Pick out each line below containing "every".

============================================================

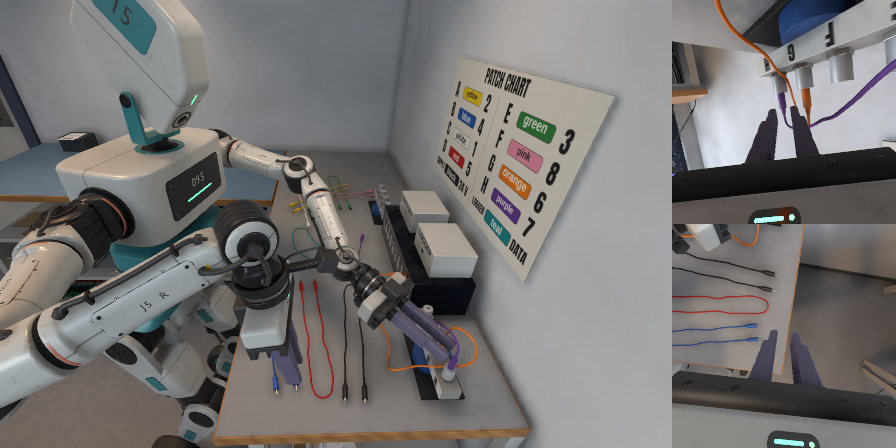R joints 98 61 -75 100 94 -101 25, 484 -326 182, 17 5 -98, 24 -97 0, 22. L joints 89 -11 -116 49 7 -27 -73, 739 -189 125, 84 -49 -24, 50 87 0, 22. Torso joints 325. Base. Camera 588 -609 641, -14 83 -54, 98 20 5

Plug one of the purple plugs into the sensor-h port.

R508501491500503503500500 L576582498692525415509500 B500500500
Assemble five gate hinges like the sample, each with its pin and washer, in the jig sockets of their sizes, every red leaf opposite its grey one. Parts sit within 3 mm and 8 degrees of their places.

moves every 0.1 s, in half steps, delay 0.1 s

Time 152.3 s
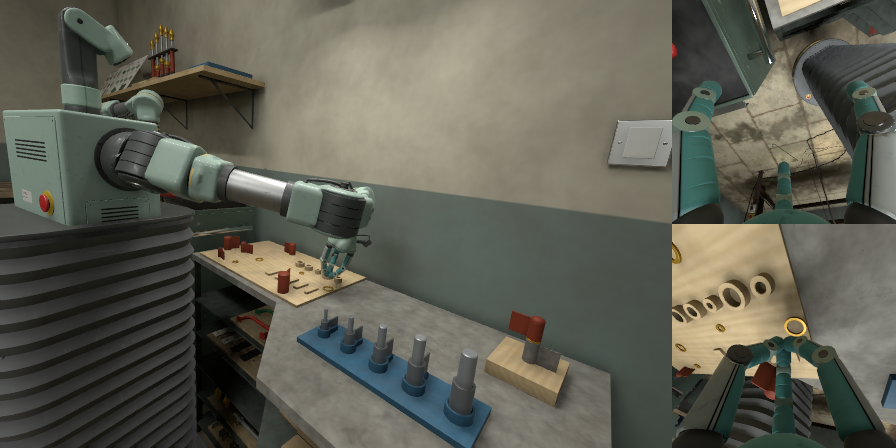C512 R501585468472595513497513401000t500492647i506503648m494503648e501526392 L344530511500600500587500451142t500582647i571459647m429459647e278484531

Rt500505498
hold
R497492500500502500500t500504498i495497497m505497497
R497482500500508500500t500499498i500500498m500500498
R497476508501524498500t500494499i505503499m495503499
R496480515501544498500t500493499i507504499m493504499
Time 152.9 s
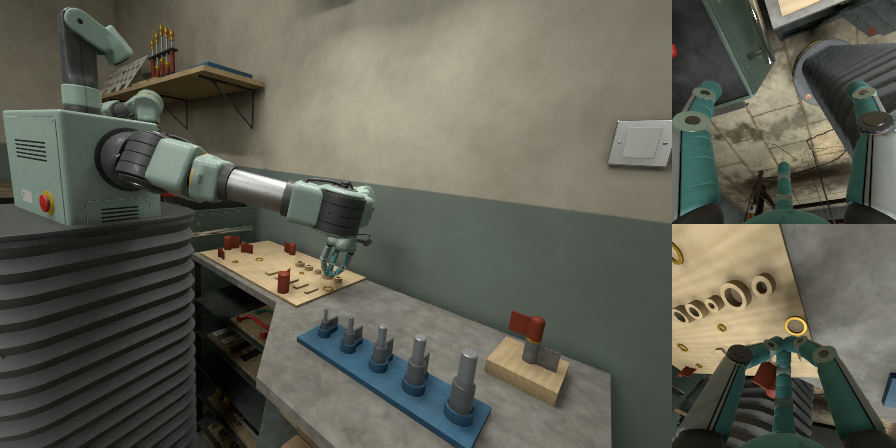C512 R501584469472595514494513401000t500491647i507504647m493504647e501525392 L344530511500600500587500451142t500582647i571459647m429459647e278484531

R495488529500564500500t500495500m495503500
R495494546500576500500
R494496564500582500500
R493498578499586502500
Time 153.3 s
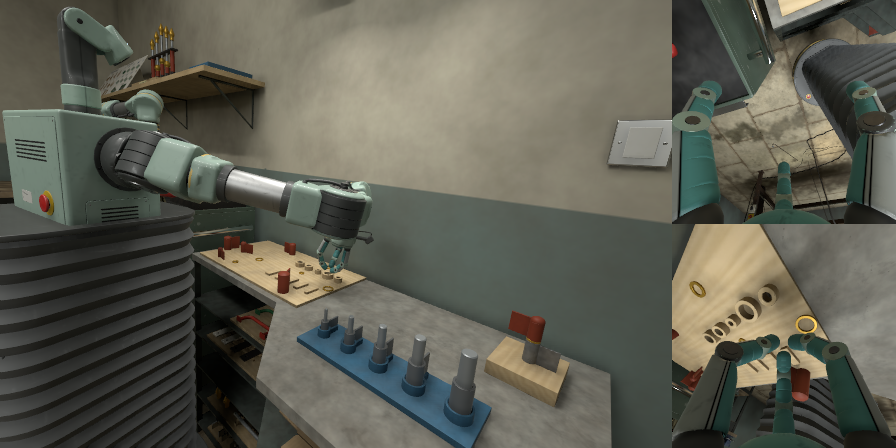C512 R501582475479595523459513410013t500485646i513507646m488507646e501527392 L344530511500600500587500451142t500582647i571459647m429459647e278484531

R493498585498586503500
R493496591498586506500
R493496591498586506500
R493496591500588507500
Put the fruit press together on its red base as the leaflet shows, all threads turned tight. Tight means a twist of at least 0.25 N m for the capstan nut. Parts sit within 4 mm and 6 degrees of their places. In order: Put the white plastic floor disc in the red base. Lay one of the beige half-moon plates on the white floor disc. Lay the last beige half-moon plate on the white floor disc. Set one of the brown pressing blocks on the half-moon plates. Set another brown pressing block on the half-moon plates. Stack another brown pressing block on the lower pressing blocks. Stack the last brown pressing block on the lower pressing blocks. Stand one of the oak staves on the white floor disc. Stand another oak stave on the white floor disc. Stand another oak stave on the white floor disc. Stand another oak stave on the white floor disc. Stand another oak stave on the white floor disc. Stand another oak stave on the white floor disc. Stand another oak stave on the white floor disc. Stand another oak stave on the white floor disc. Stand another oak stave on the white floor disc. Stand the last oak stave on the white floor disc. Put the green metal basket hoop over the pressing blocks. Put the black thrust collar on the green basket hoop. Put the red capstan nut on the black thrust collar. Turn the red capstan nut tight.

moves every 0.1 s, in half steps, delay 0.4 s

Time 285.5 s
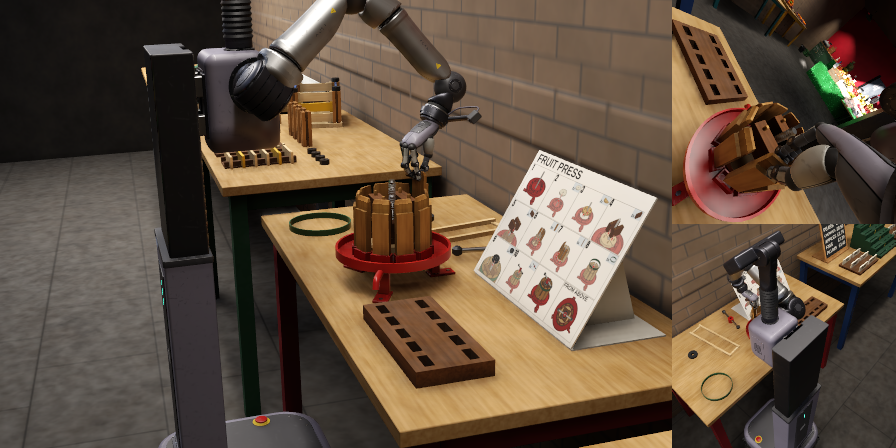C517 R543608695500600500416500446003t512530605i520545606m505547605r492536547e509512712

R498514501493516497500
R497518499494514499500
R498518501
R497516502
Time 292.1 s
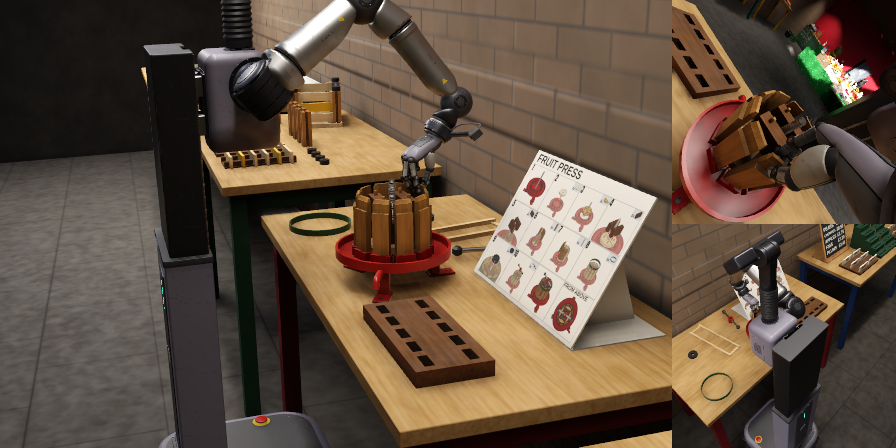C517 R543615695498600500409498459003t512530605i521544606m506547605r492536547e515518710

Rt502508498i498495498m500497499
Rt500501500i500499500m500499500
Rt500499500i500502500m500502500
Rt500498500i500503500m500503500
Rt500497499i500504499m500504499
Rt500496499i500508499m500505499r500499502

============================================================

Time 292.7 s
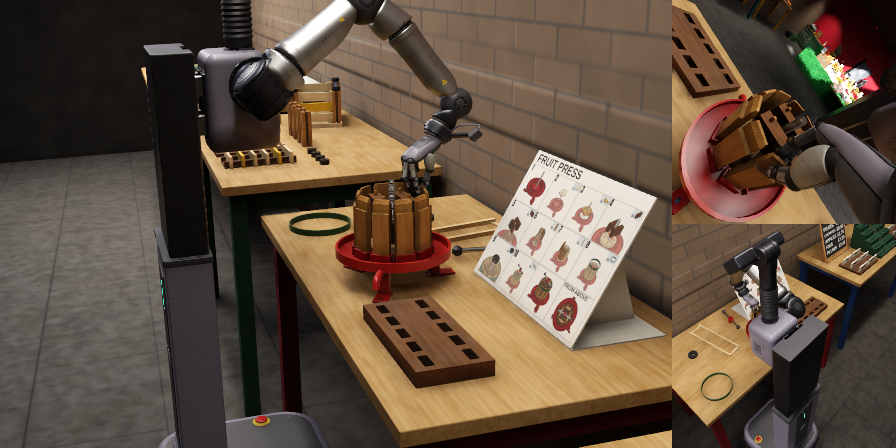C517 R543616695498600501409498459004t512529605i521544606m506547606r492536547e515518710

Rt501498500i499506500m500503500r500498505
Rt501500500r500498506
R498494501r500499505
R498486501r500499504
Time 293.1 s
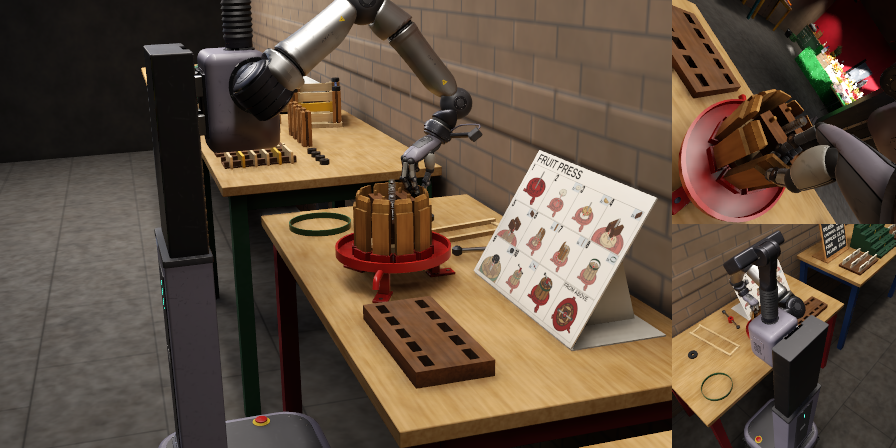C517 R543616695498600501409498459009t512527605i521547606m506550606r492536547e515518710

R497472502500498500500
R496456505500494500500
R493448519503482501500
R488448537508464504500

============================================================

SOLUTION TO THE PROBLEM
Assemble five gate hinges like the sample, each with its pin and washer, in the jig sockets of their sizes, every red leaf opposite its grey one. Parts sit within 3 mm and 8 degrees of their places.
moves every 0.1 s, in half steps, delay 0.1 s
moves every 0.1 s, in half steps, delay 0.4 s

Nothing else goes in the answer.